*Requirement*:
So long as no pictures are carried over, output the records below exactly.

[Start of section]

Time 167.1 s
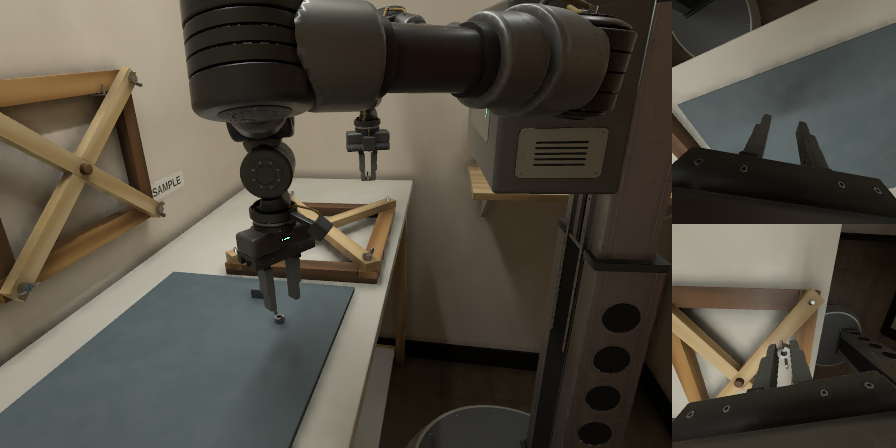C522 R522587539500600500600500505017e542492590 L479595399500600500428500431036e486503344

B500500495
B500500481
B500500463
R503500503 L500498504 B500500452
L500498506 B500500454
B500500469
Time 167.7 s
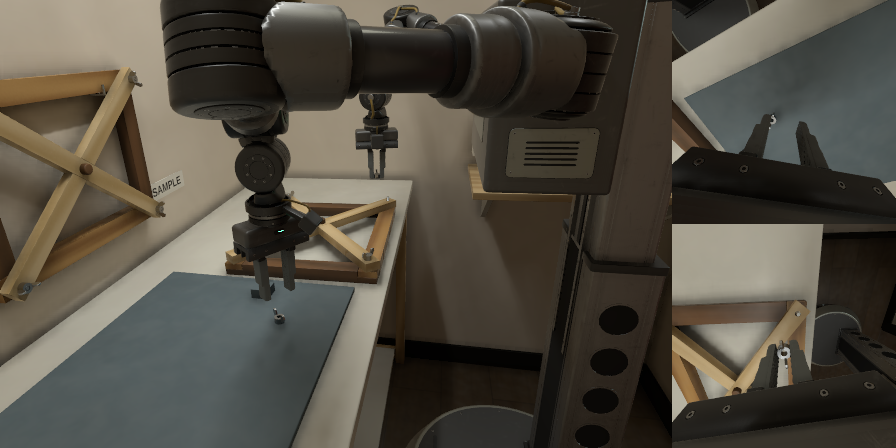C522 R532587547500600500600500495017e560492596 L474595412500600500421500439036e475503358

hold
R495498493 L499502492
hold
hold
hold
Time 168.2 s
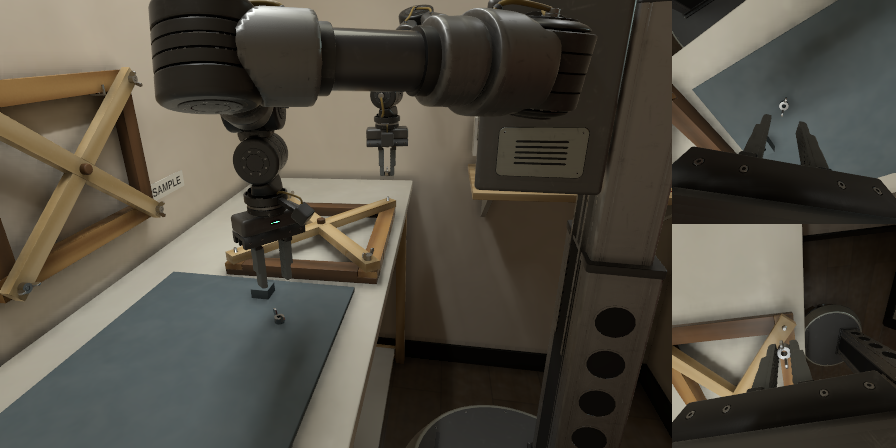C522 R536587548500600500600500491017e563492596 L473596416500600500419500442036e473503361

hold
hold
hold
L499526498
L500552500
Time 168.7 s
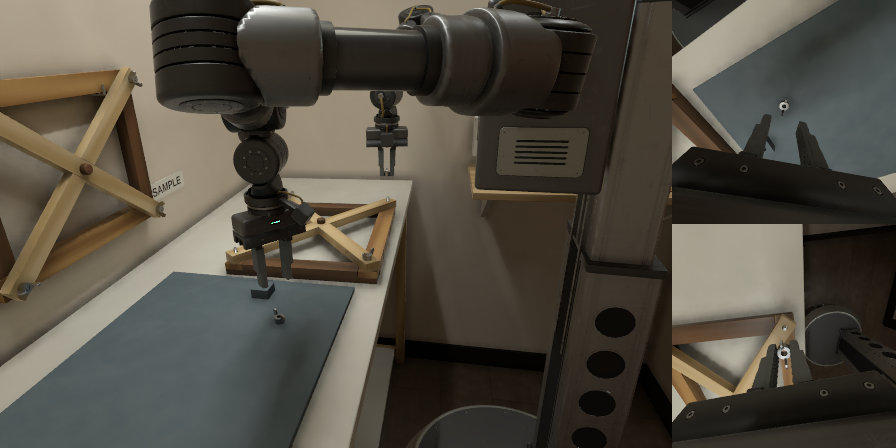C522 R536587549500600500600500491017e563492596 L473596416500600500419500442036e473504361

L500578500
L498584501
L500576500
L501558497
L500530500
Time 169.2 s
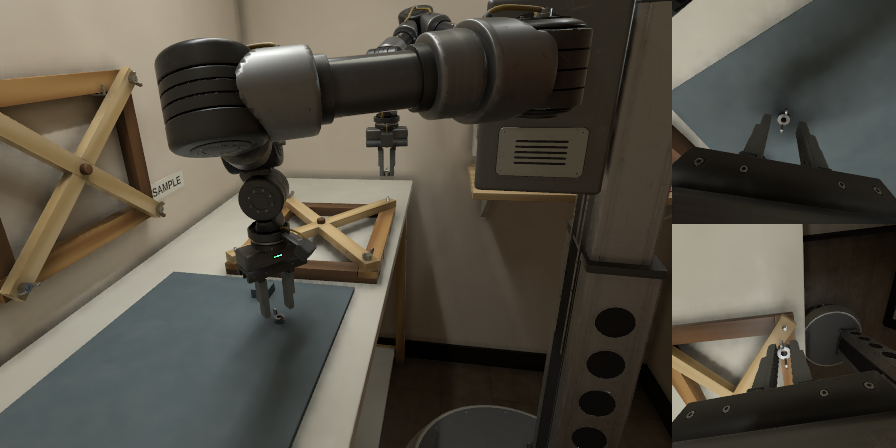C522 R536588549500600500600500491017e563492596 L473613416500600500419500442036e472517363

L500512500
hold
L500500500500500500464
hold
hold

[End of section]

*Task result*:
Time 167.1 s
C522 R522587539500600500600500505017e542492590 L479595399500600500428500431036e486503344

B500500495
B500500481
B500500463
R503500503 L500498504 B500500452
L500498506 B500500454
B500500469
Time 167.7 s
C522 R532587547500600500600500495017e560492596 L474595412500600500421500439036e475503358

hold
R495498493 L499502492
hold
hold
hold
Time 168.2 s
C522 R536587548500600500600500491017e563492596 L473596416500600500419500442036e473503361

hold
hold
hold
L499526498
L500552500
Time 168.7 s
C522 R536587549500600500600500491017e563492596 L473596416500600500419500442036e473504361

L500578500
L498584501
L500576500
L501558497
L500530500
Time 169.2 s
C522 R536588549500600500600500491017e563492596 L473613416500600500419500442036e472517363

L500512500
hold
L500500500500500500464
hold
hold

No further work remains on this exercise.